The doctrine that separate and distinct claims could not be aggregated was never, and is not now, based upon the categories of old Rule 23 or of any rule of procedure. That doctrine is based rather upon this Court’s interpretation of the statutory phrase “matter in controversy.” The interpretation of this phrase as precluding aggregation substantially predates the 1938 Federal Rules of Civil Procedure. In 1911 this Court said in Troy Bank v. Whitehead & Co.:
“When two or more plaintiffs, having separate and distinct demands, unite for convenience and economy in a single suit, it is essential that the demand of each be of the requisite jurisdictional amount . . . .” 222 U. S. 39, 40.
By 1916 this Court was able to say in Pinel v. Pinel, 240 U. S. 594, that it was “settled doctrine” that separate and distinct claims could not be aggregated to meet the required jurisdictional amount. In Clark v.

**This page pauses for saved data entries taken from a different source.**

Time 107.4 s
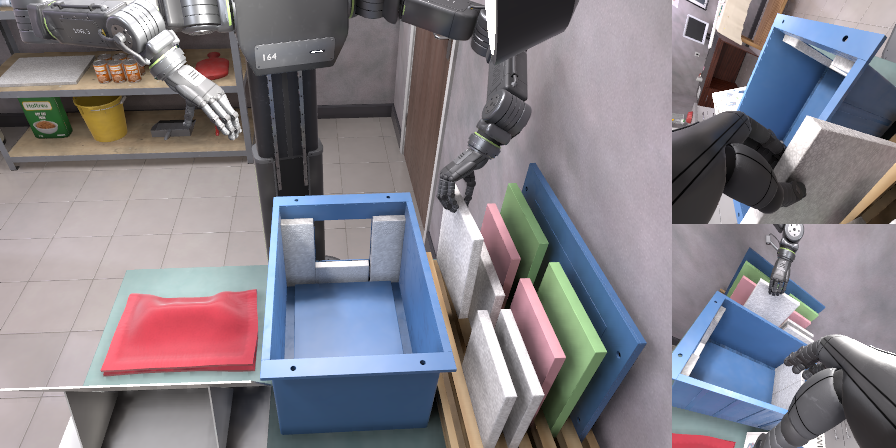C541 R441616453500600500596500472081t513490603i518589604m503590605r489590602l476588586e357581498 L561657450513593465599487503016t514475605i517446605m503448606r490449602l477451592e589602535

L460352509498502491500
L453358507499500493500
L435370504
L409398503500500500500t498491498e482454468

Paul Gray, Inc., 306 U. S. 583 (1939), this doctrine, which had first been declared in cases involving joinder of *337parties, was applied to class actions under the then recently passed Federal Rules. In that case numerous individuals, partnerships, and corporations joined in bringing a suit challenging the validity of a California statute which exacted fees of $15 on each automobile driven into the State. Raising the jurisdictional amount question sua sponte, this Court held that the claims of the various fee payers could not be aggregated “where there are numerous plaintiffs having no joint or common interest or title in the subject matter of the suit.” 306 U. S., at 588. Nothing in the amended Rule 23 changes this doctrine. The class action plaintiffs in the two cases before us argue that since the new Rule will include in the judgment all members of the class who do not ask to be out by a certain date, the “matter in controversy” now encompasses all the claims of the entire class. But it is equally true that where two or more plaintiffs join their claims under the joinder provisions of Rule 20, each and every joined plaintiff is bound by the judgment. And it was in joinder cases of this very kind that the doctrine that distinct claims could not be aggregated was originally enunciated. Troy Bank v. Whitehead & Co., 222 U. S. 39 (1911); Pinel v. Pinel, 240 U. S. 594 (1916). The fact that judgments under class actions formerly classified as spurious may now have the same effect as claims brought under the joinder provisions is certainly no reason to treat them differently from joined actions for purposes of aggregation.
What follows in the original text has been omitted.